You are recursing the whole pattern with (?R) which is the same like (?0) whereas you want to recurse (?2), the second group. Group one contains your (TASK...)

See this demo at regex101

(TASK\s*\(.*?\)\s)({((?>[^{}]+|(?2))*)})
                  ^ here starts the second group -> recursion with (?2)
bobble bubble
  • 16,888
  • 3
  • 27
  • 46
  • Exactly what I was looking for. Thanks for the hint. I slightly corrected a bit to (TASK\s*\(.*?\)\s)({(?>[^{}]+|(?2))*}). Worked :). Thanks – HOrst Jun 08 '19 at 16:59
  • You're welcome @HOrst. Your change looks fine too if group 3 unneeded. – bobble bubble Jun 08 '19 at 17:07
0

This problem is a bit complicated, might depend on our inputs, and might be solved in part with regular expressions and in part with scripting, for instance, we would be starting with an expression that passes newlines such as:

(TASK.+)\s*({[\s\S]*})\s*void
(TASK.+)\s*({[\w\W]*})\s*void
(TASK.+)\s*({[\d\D]*})\s*void

here we have a start boundary which is our first desired output:

(TASK.+)

and a left and right boundary around our second desired output:

\s*({[\s\S]*})\s*void

and the right boundary would likely change:

\s*void

Demo

RegEx

If this expression wasn't desired and you wish to modify it, please visit this link at regex101.com.

RegEx Circuit

jex.im visualizes regular expressions:

enter image description here

Test

# coding=utf8
# the above tag defines encoding for this document and is for Python 2.x compatibility

import re

regex = r"(TASK.+)\s*({[\s\S]*})\s*void"

test_str = ("TASK(arg1)\n"
    "{\n"
    "    if (cond)\n"
    "    {\n"
    "      /* Comment */\n"
    "      function_call();\n"
    "      if(condIsTrue)\n"
    "      {\n"
    "         DoSomethingelse();\n"
    "      }\n"
    "    }\n"
    "    if (cond1)\n"
    "    {\n"
    "      /* Comment */\n"
    "      function_call1();\n"
    "    }\n"
    "}\n\n\n"
    "void FunctionIDoNotWant(void)\n"
    "{\n"
    "    if (cond)\n"
    "    {\n"
    "      /* Comment */\n"
    "      function_call();\n"
    "    }\n"
    "    if (cond1)\n"
    "    {\n"
    "      /* Comment */\n"
    "      function_call1();\n"
    "    }\n"
    "}")

matches = re.finditer(regex, test_str, re.MULTILINE)

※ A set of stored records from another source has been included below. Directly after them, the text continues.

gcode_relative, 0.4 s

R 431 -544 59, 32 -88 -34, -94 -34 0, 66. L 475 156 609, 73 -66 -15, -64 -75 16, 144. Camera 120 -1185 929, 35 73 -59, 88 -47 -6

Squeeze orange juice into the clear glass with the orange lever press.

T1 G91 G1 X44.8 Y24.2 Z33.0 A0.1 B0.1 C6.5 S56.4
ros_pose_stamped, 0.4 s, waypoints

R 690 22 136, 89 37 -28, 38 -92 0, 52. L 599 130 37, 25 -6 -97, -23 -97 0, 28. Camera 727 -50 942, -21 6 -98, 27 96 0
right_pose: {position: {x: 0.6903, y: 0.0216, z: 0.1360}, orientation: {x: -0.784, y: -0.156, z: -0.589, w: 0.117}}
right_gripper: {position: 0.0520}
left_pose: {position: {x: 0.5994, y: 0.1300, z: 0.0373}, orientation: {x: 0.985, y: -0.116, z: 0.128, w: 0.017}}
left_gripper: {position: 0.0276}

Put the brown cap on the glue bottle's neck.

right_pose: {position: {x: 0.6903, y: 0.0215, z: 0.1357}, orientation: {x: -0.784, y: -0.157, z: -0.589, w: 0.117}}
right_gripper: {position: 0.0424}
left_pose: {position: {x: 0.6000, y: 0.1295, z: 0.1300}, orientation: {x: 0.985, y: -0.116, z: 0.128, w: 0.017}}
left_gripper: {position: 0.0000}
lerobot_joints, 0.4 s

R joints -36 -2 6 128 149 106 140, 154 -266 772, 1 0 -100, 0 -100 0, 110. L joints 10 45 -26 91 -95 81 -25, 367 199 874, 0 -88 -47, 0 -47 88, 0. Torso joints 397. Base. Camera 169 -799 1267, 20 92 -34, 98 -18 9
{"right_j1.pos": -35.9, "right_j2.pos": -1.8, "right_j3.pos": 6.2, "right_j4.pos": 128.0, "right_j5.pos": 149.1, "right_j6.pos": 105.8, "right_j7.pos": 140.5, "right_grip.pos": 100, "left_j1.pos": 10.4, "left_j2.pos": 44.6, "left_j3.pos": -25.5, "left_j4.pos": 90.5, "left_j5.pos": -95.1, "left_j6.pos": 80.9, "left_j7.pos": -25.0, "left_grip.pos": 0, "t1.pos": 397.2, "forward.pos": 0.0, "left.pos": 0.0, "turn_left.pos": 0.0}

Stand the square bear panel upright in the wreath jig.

for matchNum, match in enumerate(matches, start=1):

    print ("Match {matchNum} was found at {start}-{end}: {match}".format(matchNum = matchNum, start = match.start(), end = match.end(), match = match.group()))

    for groupNum in range(0, len(match.groups())):
        groupNum = groupNum + 1

        print ("Group {groupNum} found at {start}-{end}: {group}".format(groupNum = groupNum, start = match.start(groupNum), end = match.end(groupNum), group = match.group(groupNum)))

# Note: for Python 2.7 compatibility, use ur"" to prefix the regex and u"" to prefix the test string and substitution.
Emma
  • 27,428
  • 11
  • 44
  • 69
0

This can't be done using regex alone - regex can't count opened (and closed) brackets ({ }). At least not without some weird extensions.

Try this code (assuming start is first character after function header you're looking for):

i = start + 1
c = 1
r = re.compile('[{]|[}]')
while c > 0:
    m = r.search(test_str, i)
    if not m:
        break
    if m.group(0) == '{':
        c += 1
    else:
        c -= 1
    i = m.end(0) + 1
if c == 0:
    print(test_str[start:i])

What it does is iterates over your source code starting right after function header you are looking for and counts opened ({) and closed (}) brackets. Be careful, that macro can introduce those brackets as well - in that case you would probably have to force compiler to produce source code after macro substitution, which depends on compiler.

Radosław Cybulski
  • 2,952
  • 10
  • 21